"Ни слова, о друг мой, ни вздоха...
Мы будем с тобой молчаливы...
Ведь молча над камнем могильным
Склоняются грустные ивы...
И только склонившись, читают,
Как я, в твоем взоре усталом,
Что были дни ясного счастья,
Что этого счастья - не стало!"
А. Н. Плещеев(перевод стихотворения австрийского поэта Морица Гартмана)
В Петербурге, в тёмной и пропахшей кухней неуютной и убогой квартире, за письменным столом сидит молодой человек. Его зовут Владимир, он музыкант и ... по сути, это всё, что есть "его". Имя, навыки и воспоминания. А еще - вихрь отчаянья, сожаления и безграничной тоски, которые и заставляют его судорожно водить пером по бумаге в последнем припадке, а после - аккуратно привязывать петлю к потолочному крюку.
Что еще осталось ему - потерянному в жизни и ... Здесь бы вставать "потерявшему себя" - но явно это не подходит. Он никогда собой и не был, по сути дела.
Не сам, не себя... Всегда - "мамин", "с мамой", "как мама".

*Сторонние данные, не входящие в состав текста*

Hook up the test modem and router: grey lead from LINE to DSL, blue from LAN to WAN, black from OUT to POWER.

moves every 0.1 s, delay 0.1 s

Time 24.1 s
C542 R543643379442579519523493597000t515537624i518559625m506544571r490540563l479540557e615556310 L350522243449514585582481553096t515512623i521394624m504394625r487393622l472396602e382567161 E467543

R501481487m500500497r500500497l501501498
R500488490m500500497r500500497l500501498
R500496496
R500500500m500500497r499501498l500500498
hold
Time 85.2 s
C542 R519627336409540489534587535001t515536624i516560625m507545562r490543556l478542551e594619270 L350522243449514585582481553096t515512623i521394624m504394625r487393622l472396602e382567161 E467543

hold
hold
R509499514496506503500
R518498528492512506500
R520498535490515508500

Критика отнесла сей рассказ" к числу "вычурных" рассказов Гиппиус. В характеристике главного героя они единодушны: "нравственный урод, один из тех мягкотелых, безвольных шалопаев, которые вырастают в оранжерейной атмосфере даровых хлебов". Но стоит ли несчастного человека, воспитанного с ранних лет в условиях удушающего материнского эгоизма, называть уродом? Шалопаем - да: увидев иные краски мира, поняв, что мать , при всей своей любви к нему, не проникнется и не поймет порывов его души, встретив всколыхнувшую это замершее болото "чувств" Марту, увидев, как в первый раз, цветущую яблоню с тонким ароматом, главный герой озлобляется и сетует. С его языка сыпятся бесконечные "она виновата", "зачем она сделала" в адрес матери, но ни единого сильного, уверенного, решающего слова. Знает ли он вообще такие слова?
Но их знает она, злой кумир его души:
"Я не могла никогда и не могу быть пассивно-нежной матерью. Я тебе жизнь отдала до последней капли -- и ты мне всю свою отдай, всю, я к этому шла, и не разлучалась с тобой, и сделала тебя сама -- для себя. Может быть, это дурно, мне все равно. Это справедливо. Я на самопожертвования не способна. Да и поздно теперь. Теперь -- как бы ты ни любил жену, возлюбленную, как бы она тебя ни любила -- ты без меня не проживешь!"
И он запрещает себе жить. Эта страшная привязанность, противоестественная привязанность, ускорившая конец матери, захлёстывает щупальца на горле сына. Какая страшная может быть материнская любовь и человеческая слабость!